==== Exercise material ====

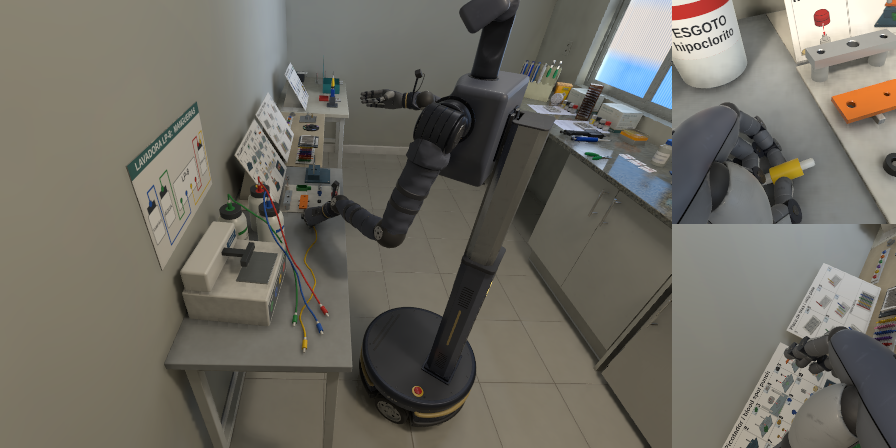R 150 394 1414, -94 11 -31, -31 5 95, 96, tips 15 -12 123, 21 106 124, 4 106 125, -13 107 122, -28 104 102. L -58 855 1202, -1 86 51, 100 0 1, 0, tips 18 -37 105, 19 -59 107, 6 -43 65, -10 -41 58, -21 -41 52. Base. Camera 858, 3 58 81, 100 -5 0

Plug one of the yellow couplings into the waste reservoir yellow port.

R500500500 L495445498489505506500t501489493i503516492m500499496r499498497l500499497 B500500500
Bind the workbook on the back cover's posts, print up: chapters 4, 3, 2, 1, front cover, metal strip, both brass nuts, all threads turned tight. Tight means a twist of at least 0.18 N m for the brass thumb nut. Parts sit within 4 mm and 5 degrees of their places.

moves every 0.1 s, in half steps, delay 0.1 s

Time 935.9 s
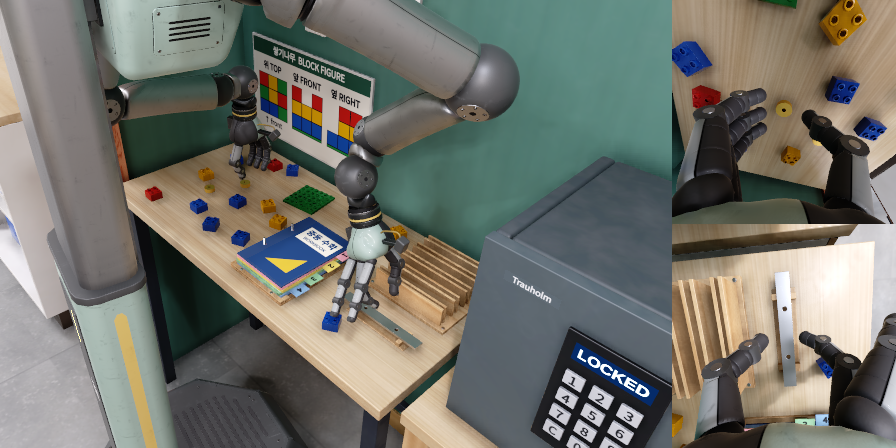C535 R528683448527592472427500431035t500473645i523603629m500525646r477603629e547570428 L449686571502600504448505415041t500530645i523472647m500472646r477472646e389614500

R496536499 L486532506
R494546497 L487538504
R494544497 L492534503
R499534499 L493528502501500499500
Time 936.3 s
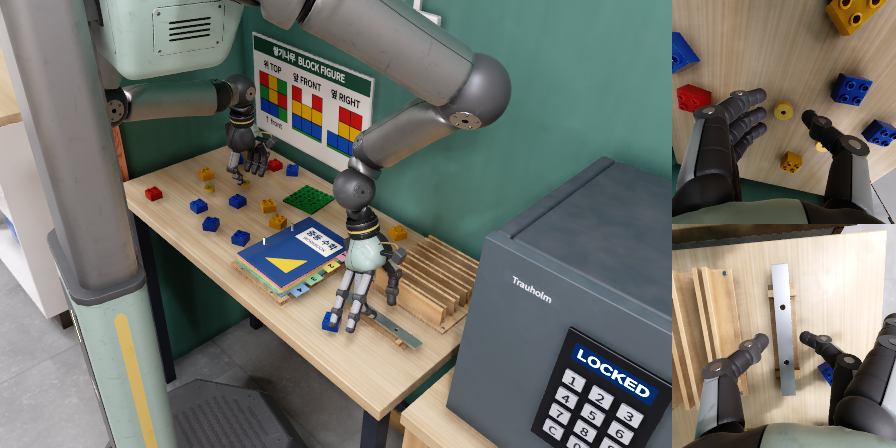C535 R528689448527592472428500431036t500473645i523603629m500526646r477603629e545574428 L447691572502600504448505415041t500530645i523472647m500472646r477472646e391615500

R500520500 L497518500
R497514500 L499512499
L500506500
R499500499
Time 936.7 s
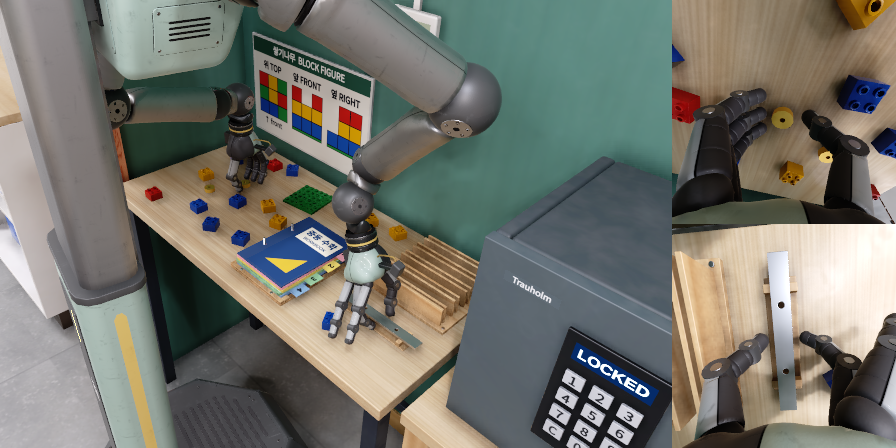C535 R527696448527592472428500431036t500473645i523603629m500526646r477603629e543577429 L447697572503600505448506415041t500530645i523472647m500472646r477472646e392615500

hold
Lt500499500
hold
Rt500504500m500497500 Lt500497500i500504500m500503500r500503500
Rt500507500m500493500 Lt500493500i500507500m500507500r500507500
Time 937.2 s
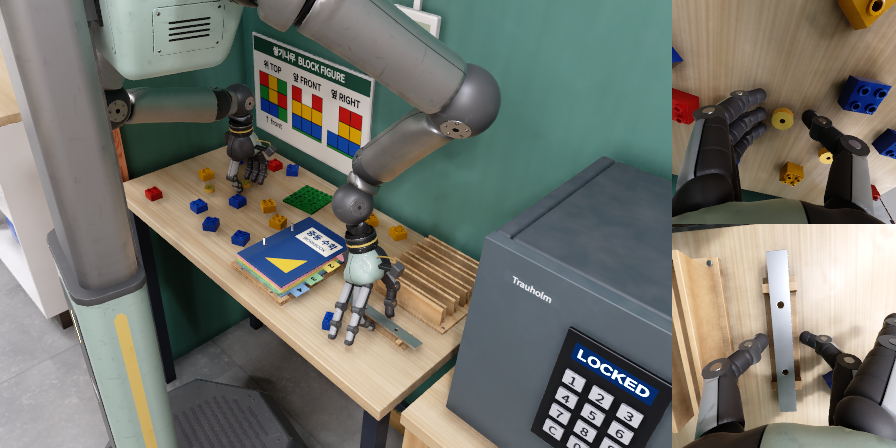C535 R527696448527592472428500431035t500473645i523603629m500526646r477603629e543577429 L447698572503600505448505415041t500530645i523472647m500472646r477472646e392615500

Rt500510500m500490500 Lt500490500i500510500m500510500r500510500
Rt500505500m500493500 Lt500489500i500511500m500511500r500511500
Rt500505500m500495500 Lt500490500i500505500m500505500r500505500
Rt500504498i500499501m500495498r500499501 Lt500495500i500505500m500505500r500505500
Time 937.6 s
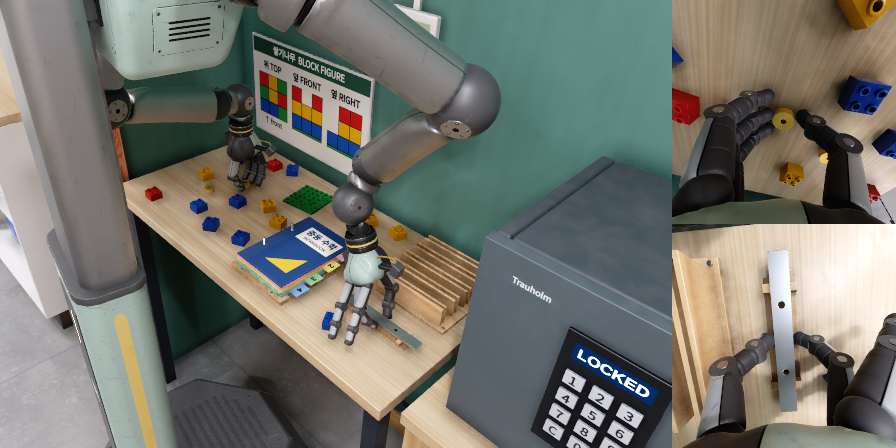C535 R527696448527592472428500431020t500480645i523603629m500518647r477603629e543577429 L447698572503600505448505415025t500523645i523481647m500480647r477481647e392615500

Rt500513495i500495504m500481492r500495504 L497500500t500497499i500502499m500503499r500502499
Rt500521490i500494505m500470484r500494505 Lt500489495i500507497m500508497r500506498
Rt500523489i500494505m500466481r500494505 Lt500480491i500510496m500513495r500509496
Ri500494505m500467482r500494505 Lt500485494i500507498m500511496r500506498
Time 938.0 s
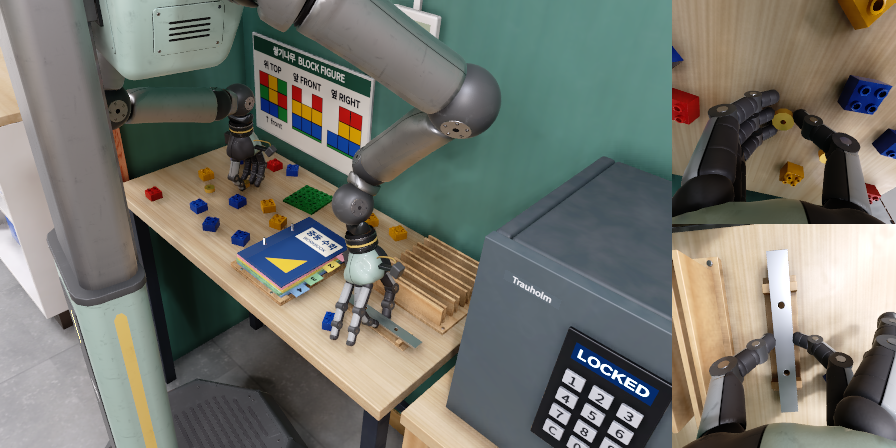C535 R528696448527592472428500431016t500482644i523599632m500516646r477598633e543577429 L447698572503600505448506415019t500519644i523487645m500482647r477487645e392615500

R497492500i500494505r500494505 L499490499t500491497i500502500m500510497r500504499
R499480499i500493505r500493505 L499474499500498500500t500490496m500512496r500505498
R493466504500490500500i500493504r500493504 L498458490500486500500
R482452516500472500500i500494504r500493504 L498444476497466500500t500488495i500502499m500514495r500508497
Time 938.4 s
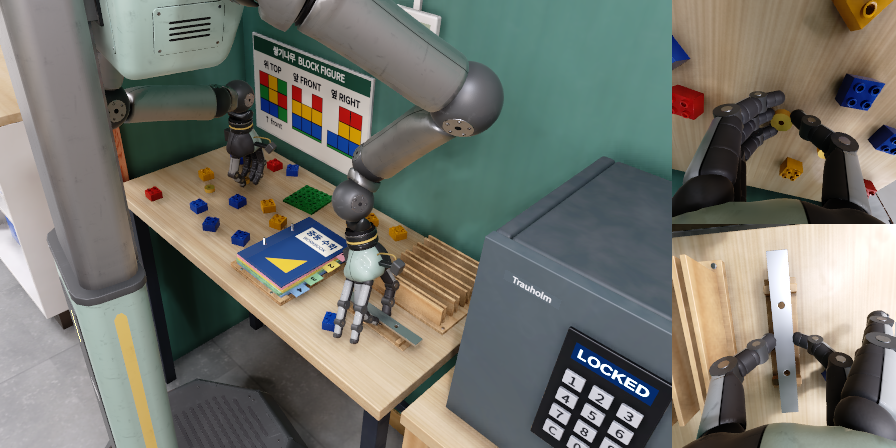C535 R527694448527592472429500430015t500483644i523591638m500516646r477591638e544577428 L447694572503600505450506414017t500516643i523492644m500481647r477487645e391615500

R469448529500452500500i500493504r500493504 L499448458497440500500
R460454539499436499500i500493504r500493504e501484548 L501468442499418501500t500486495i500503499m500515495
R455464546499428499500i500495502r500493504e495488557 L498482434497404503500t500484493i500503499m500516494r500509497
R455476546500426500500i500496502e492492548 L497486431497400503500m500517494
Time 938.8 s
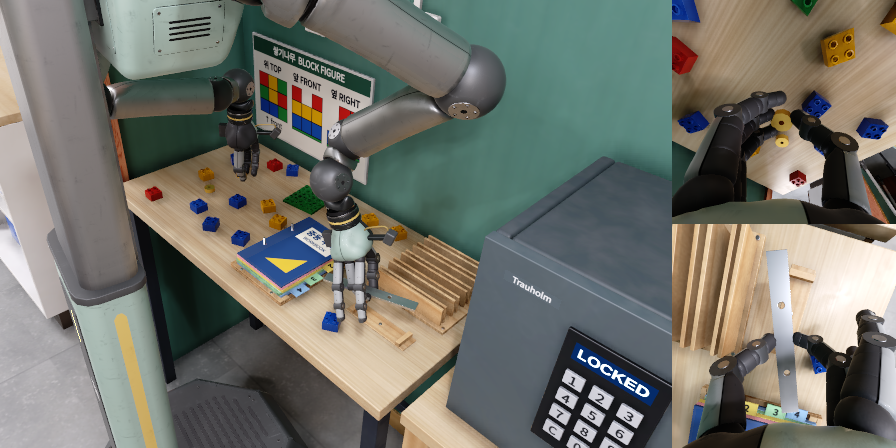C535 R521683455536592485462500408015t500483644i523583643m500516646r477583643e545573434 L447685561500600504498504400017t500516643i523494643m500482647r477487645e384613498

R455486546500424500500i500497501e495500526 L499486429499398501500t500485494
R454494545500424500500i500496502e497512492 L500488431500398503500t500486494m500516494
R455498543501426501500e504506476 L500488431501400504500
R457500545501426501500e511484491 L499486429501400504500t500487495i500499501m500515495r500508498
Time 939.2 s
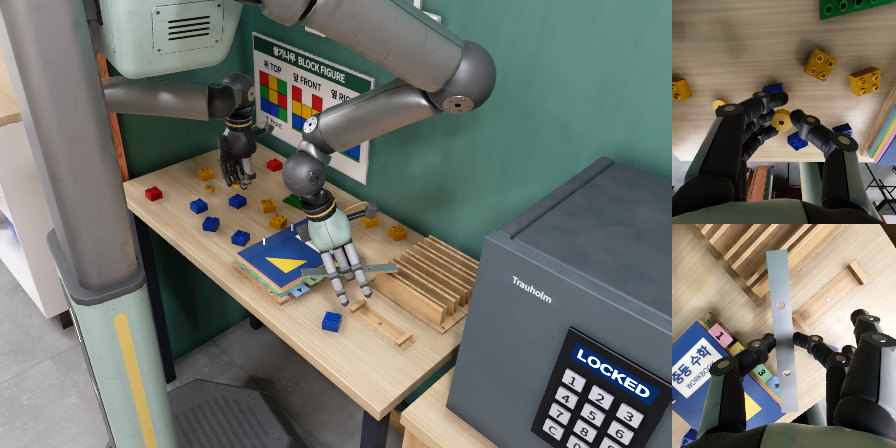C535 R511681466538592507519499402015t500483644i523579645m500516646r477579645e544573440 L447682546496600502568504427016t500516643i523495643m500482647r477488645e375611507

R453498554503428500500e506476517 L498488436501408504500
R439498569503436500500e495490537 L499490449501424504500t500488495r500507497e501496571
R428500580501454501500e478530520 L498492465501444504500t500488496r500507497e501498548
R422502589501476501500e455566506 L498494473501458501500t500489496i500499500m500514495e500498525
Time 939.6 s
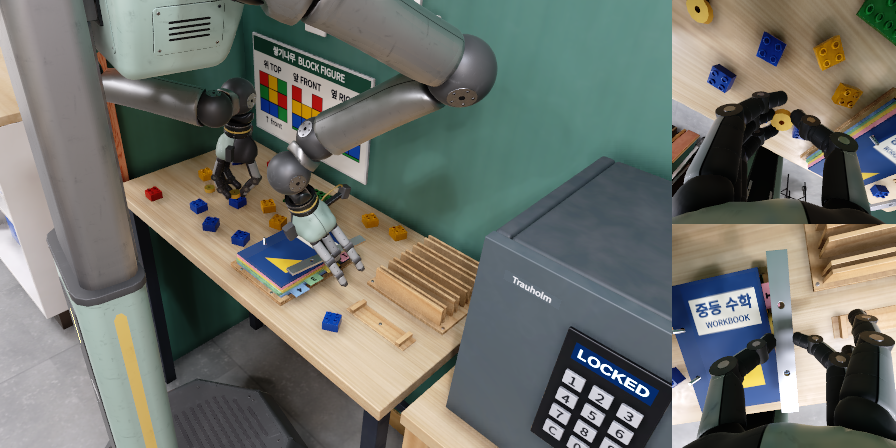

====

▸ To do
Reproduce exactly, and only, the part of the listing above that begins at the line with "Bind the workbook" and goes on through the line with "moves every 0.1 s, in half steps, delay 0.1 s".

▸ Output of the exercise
Bind the workbook on the back cover's posts, print up: chapters 4, 3, 2, 1, front cover, metal strip, both brass nuts, all threads turned tight. Tight means a twist of at least 0.18 N m for the brass thumb nut. Parts sit within 4 mm and 5 degrees of their places.

moves every 0.1 s, in half steps, delay 0.1 s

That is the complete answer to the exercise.